The U.S.-Peruvian agreement should serve as the foundation for Democratic consensus on the challenge of globalization. Overseas competition often provokes contradictory fears and hopes: anxiety over competition from Asia, belief that poverty, economic stagnation and marginalization elsewhere are both moral and national-security problems we need to help solve, and unease over the erosion of America's good image abroad.

A progressive trade policy must deal with these concerns. That is a complex task -- but the basic principles that ought to guide us are relatively simple.

  • We need to begin America's response to economic challenges abroad here at home.

    New powers are rising fast across the Pacific. China has used high-quality industrial investment from Hong Kong, Taiwan, Japan, Korea and Singapore to become a manufacturing giant. India has combined its technical skills and open society with low-cost telecom channels to become a technology and services power.

    The growing strength of Asian economies can't be reversed. And while those challenges require that we ensure a fair playing field, our response to the two giants must begin by recognizing their accomplishments and committing ourselves to match them.

    We need a national competitiveness agenda to ensure continued U.S. leadership in the most sophisticated industries, from improved science and technology education to accelerated broadband deployment. We need more open high-skill immigration and strengthened investment in scientific and research.
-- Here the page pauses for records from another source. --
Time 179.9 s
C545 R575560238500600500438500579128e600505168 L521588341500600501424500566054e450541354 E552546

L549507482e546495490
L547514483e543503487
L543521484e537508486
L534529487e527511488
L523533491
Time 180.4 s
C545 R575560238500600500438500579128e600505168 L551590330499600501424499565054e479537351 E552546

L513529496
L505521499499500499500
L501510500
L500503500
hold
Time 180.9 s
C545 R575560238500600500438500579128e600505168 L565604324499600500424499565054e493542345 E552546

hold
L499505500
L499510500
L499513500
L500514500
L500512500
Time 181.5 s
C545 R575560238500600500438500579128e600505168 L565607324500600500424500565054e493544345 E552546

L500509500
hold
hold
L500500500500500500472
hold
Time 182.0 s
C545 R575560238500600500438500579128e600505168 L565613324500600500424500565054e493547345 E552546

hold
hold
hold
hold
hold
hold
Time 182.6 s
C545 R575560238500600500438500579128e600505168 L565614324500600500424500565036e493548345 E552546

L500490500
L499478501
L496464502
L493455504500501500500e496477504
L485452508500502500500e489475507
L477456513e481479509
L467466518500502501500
And we need a safety net that fits a modern economy, with government compensating for the erosion of the business-led social contract, guaranteeing health insurance for all dislocated workers, ensuring portable pensions and developing experiments in insurance for mortgage payment and college tuition.
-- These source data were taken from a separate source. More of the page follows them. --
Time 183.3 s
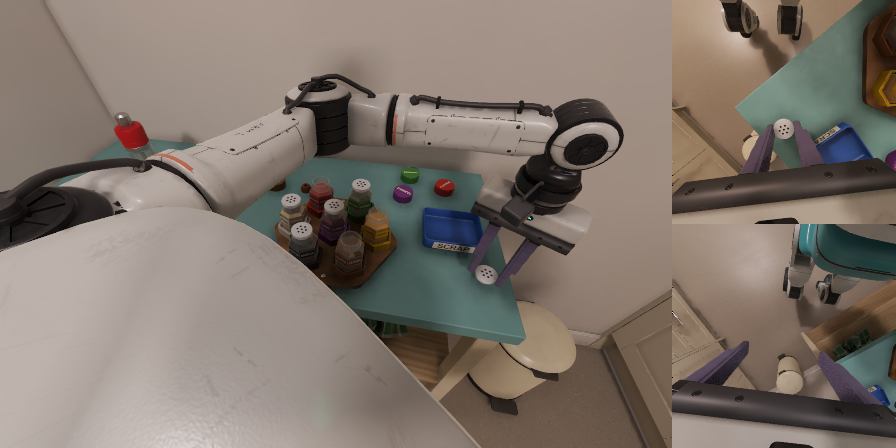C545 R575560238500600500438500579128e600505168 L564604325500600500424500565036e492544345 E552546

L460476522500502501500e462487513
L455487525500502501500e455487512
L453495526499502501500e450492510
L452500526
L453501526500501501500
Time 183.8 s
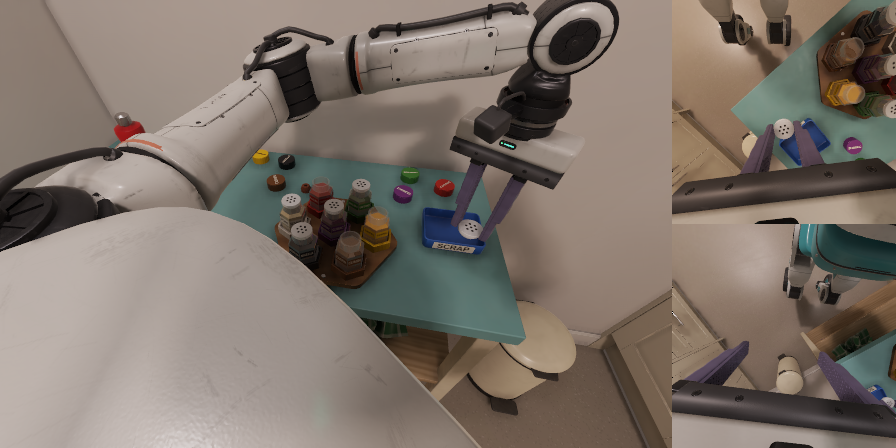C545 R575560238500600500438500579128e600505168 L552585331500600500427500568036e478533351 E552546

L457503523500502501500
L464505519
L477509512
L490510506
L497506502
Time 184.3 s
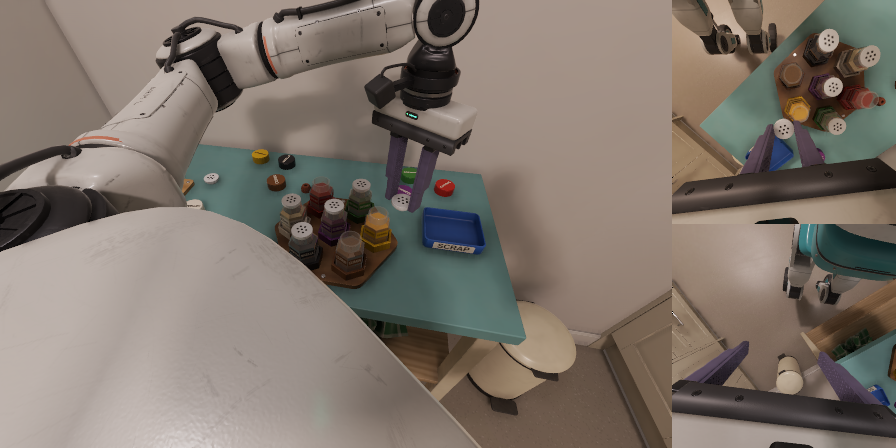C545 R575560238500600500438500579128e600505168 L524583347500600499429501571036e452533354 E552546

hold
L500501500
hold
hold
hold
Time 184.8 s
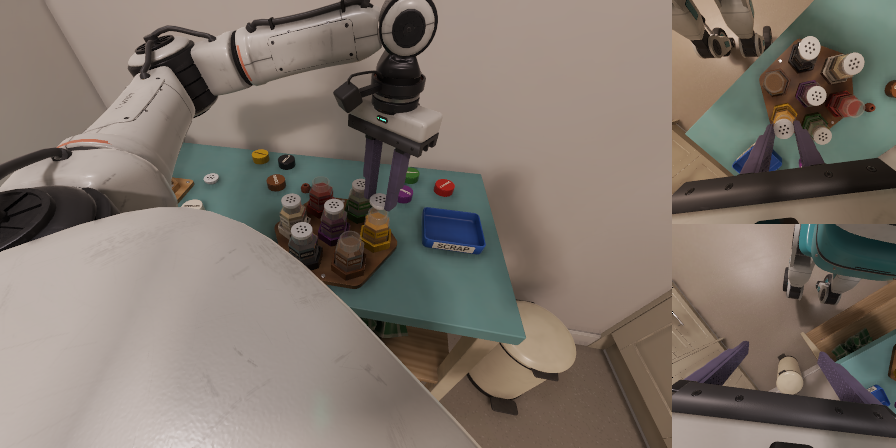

  • We need to remember the poor and the marginalized.

    The ''global'' economy of today is not really global. It is a belt of growth and wealth extending from the Americas through Europe and East Asia to Australia. Most of sub-Saharan Africa remains outside looking in, as are the least developed nations of Asia and the Pacific. So are the large Muslim states of the Middle East and South Asia, whose share of world trade and investment fell by nearly 75 percent between 1980 and 2000, even as their populations nearly doubled.

    U.S. trade policy needs to help these regions on the outside, through reform of the U.S. textile tariffs, European and Japanese farm quotas, and Indian and Chinese import limits which tilt world trade policies against the outsiders. The United States must join other rich countries in this effort, through WTO agreements and tariff-preference programs that give the poor new market-access opportunities and capacity-building programs, as well as incentives for improving labor and environmental standards.

  • We need to embrace exports with enlightened self-interest.

    With a still-gaping trade gap, we need to export more. We can only do so by opening big new markets to American businesses -- but almost all of the Bush administration's recent efforts have been spent negotiating trade agreements with smaller countries.

    Well designed, these can be good on the merits. But they are no substitute for engagement with the five big partners that account for two-thirds of American trade -- the EU, Canada, Mexico, Japan and China -- and fast-growing giants like India and Brazil. Only by enforcing agreements and opening markets in these countries can the next administration help restore the export and investment growth of the 1990s.

    The blueprint for this progressive response to globalization comes next year. This year, though, the first step is in the hands of Congress -- with validation of the superb work by Rangel and Levin through passage of the trade agreement with Peru.

    Rep. Gregory Meeks, D-N.Y., chairs the Democratic Leadership Council's Global Economy Project. Ed Gresser is trade/global markets director at the Progressive Policy Institute in Washington.